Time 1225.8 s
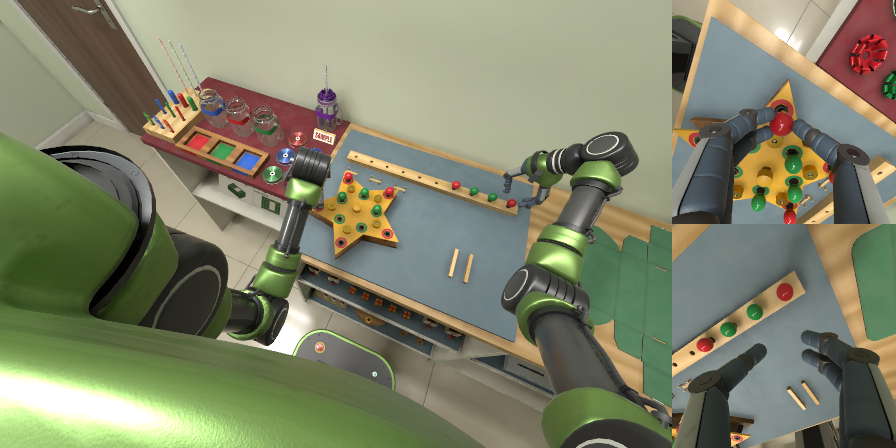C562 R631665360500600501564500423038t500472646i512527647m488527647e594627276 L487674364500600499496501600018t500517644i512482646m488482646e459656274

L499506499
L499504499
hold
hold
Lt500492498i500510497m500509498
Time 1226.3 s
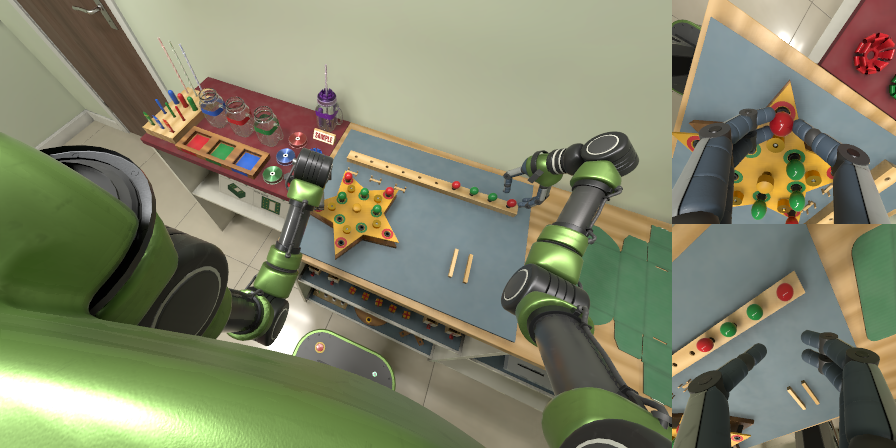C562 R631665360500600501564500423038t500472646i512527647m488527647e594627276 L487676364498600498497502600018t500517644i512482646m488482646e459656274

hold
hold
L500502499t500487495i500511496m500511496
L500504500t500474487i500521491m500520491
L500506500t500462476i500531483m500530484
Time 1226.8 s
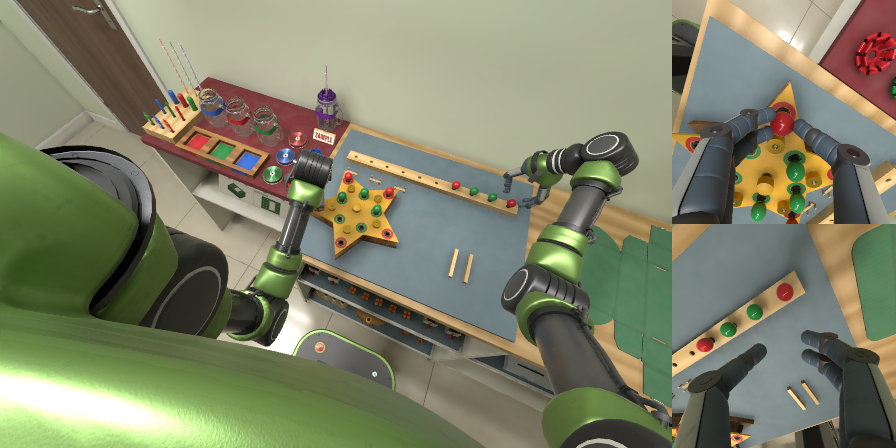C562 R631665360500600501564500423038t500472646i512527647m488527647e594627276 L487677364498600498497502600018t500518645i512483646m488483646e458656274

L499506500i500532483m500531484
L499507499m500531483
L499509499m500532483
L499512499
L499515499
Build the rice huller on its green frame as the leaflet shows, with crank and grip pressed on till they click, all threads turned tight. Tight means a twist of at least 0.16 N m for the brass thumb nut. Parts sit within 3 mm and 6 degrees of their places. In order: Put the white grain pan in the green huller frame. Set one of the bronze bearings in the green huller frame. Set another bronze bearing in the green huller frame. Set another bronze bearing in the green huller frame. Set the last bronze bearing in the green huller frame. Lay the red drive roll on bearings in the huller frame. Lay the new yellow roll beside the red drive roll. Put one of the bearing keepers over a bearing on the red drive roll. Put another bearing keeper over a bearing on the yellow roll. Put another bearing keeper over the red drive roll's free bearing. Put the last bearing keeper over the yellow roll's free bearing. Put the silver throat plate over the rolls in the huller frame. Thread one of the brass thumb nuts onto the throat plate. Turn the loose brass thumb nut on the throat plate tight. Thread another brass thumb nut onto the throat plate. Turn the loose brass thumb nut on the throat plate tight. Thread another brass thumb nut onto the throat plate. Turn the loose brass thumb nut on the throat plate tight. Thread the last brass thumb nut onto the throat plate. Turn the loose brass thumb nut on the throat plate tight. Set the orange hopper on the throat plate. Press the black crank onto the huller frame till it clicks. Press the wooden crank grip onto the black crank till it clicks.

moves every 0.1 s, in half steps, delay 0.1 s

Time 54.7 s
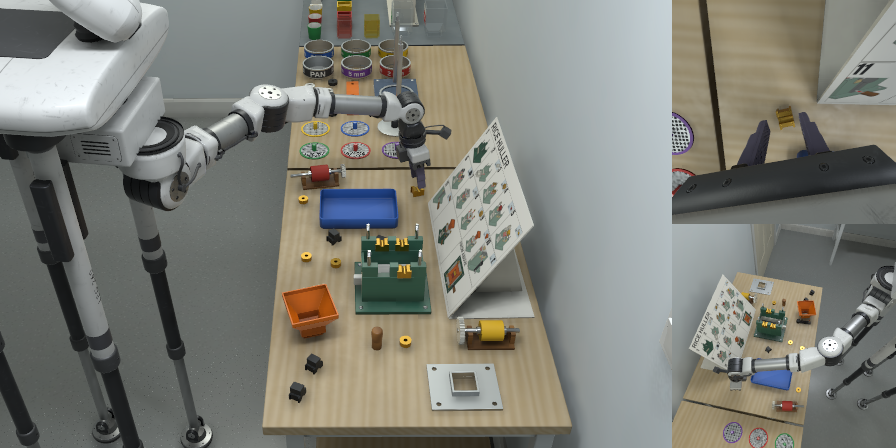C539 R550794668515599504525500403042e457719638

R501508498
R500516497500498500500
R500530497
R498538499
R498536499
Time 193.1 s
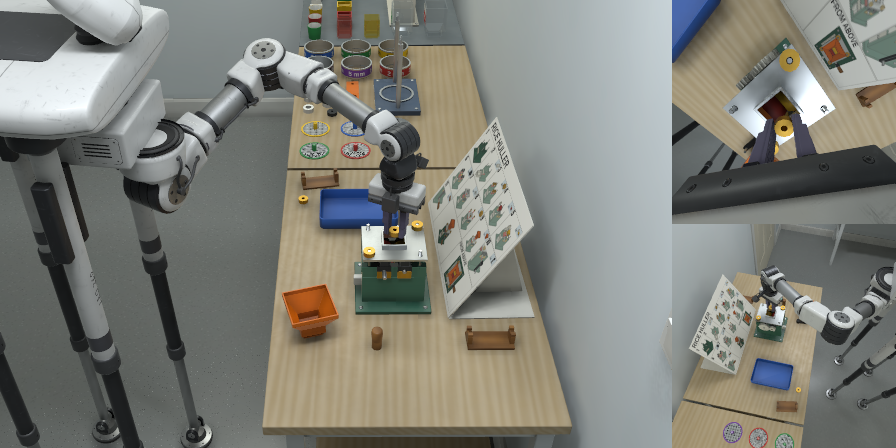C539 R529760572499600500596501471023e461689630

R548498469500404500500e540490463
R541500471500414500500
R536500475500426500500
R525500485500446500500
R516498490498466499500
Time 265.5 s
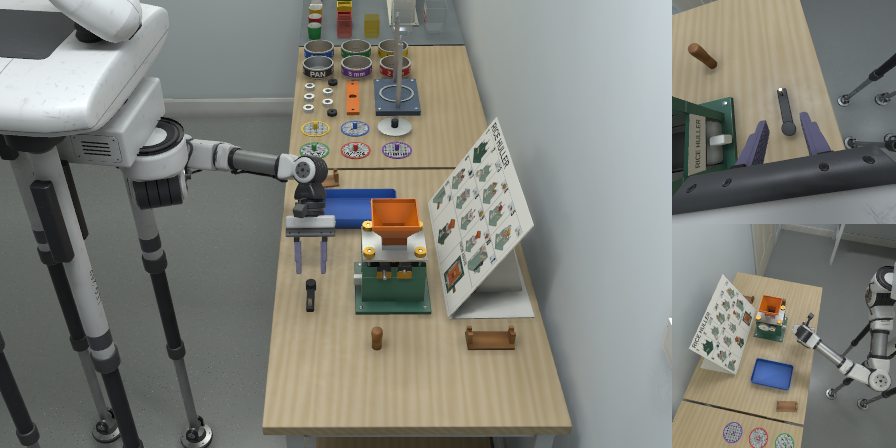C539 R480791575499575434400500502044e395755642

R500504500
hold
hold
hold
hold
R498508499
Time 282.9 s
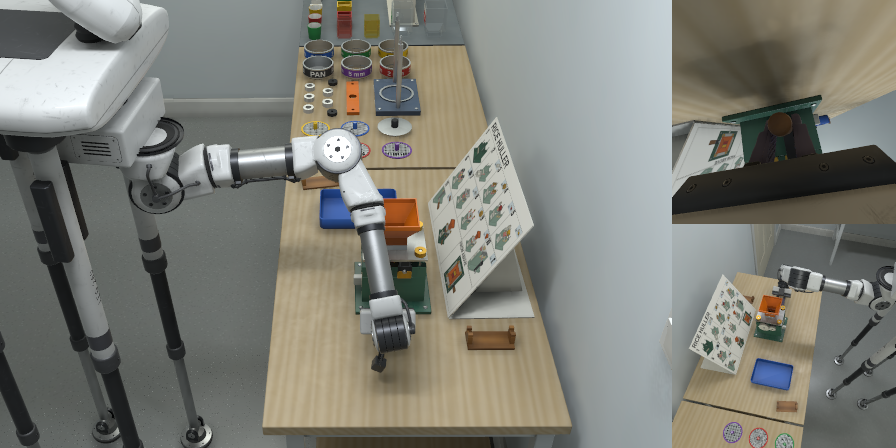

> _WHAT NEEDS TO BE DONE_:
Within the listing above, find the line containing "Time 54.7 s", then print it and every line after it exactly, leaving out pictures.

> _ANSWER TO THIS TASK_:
Time 54.7 s
C539 R550794668515599504525500403042e457719638

R501508498
R500516497500498500500
R500530497
R498538499
R498536499
Time 193.1 s
C539 R529760572499600500596501471023e461689630

R548498469500404500500e540490463
R541500471500414500500
R536500475500426500500
R525500485500446500500
R516498490498466499500
Time 265.5 s
C539 R480791575499575434400500502044e395755642

R500504500
hold
hold
hold
hold
R498508499
Time 282.9 s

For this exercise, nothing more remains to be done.